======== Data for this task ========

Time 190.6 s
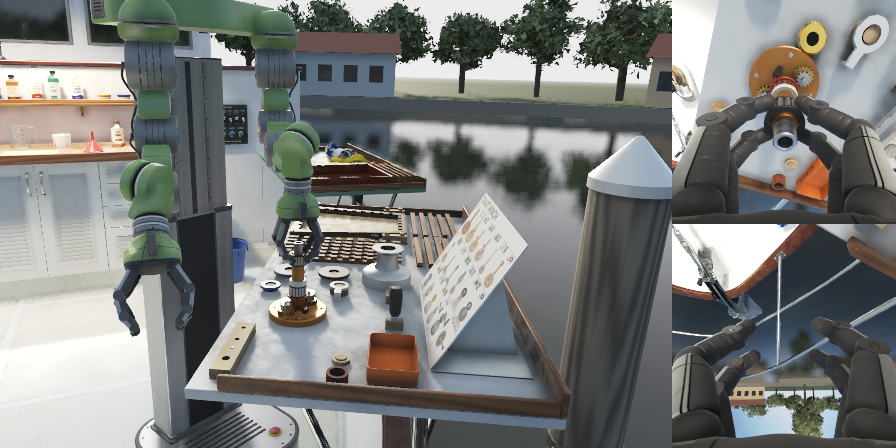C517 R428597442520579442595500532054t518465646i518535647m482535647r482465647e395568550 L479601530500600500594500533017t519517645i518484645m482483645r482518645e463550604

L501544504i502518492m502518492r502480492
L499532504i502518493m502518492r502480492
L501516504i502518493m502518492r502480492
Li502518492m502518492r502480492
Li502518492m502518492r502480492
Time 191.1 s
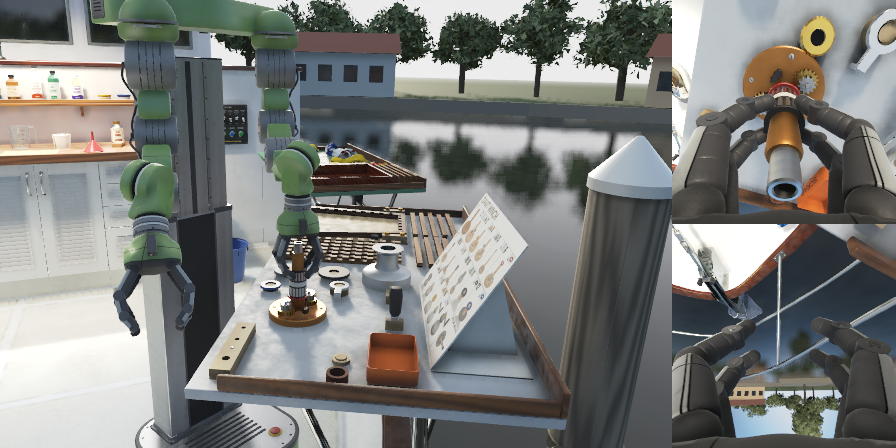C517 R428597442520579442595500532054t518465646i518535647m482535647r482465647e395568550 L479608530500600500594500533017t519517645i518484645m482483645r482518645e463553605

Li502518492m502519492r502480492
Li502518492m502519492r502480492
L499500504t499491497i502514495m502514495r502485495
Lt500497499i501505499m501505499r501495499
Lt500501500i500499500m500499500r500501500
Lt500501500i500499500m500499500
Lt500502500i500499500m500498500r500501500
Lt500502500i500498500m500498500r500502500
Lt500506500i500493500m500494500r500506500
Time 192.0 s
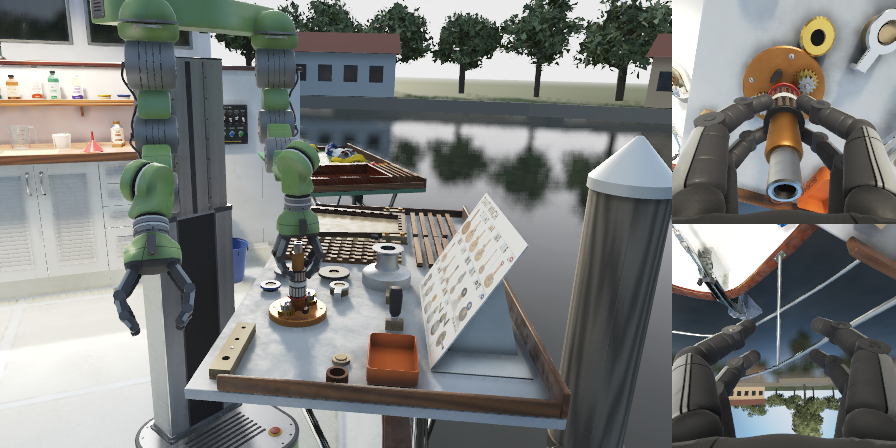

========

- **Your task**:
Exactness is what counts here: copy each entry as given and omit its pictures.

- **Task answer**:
Time 190.6 s
C517 R428597442520579442595500532054t518465646i518535647m482535647r482465647e395568550 L479601530500600500594500533017t519517645i518484645m482483645r482518645e463550604

L501544504i502518492m502518492r502480492
L499532504i502518493m502518492r502480492
L501516504i502518493m502518492r502480492
Li502518492m502518492r502480492
Li502518492m502518492r502480492
Time 191.1 s
C517 R428597442520579442595500532054t518465646i518535647m482535647r482465647e395568550 L479608530500600500594500533017t519517645i518484645m482483645r482518645e463553605

Li502518492m502519492r502480492
Li502518492m502519492r502480492
L499500504t499491497i502514495m502514495r502485495
Lt500497499i501505499m501505499r501495499
Lt500501500i500499500m500499500r500501500
Lt500501500i500499500m500499500
Lt500502500i500499500m500498500r500501500
Lt500502500i500498500m500498500r500502500
Lt500506500i500493500m500494500r500506500
Time 192.0 s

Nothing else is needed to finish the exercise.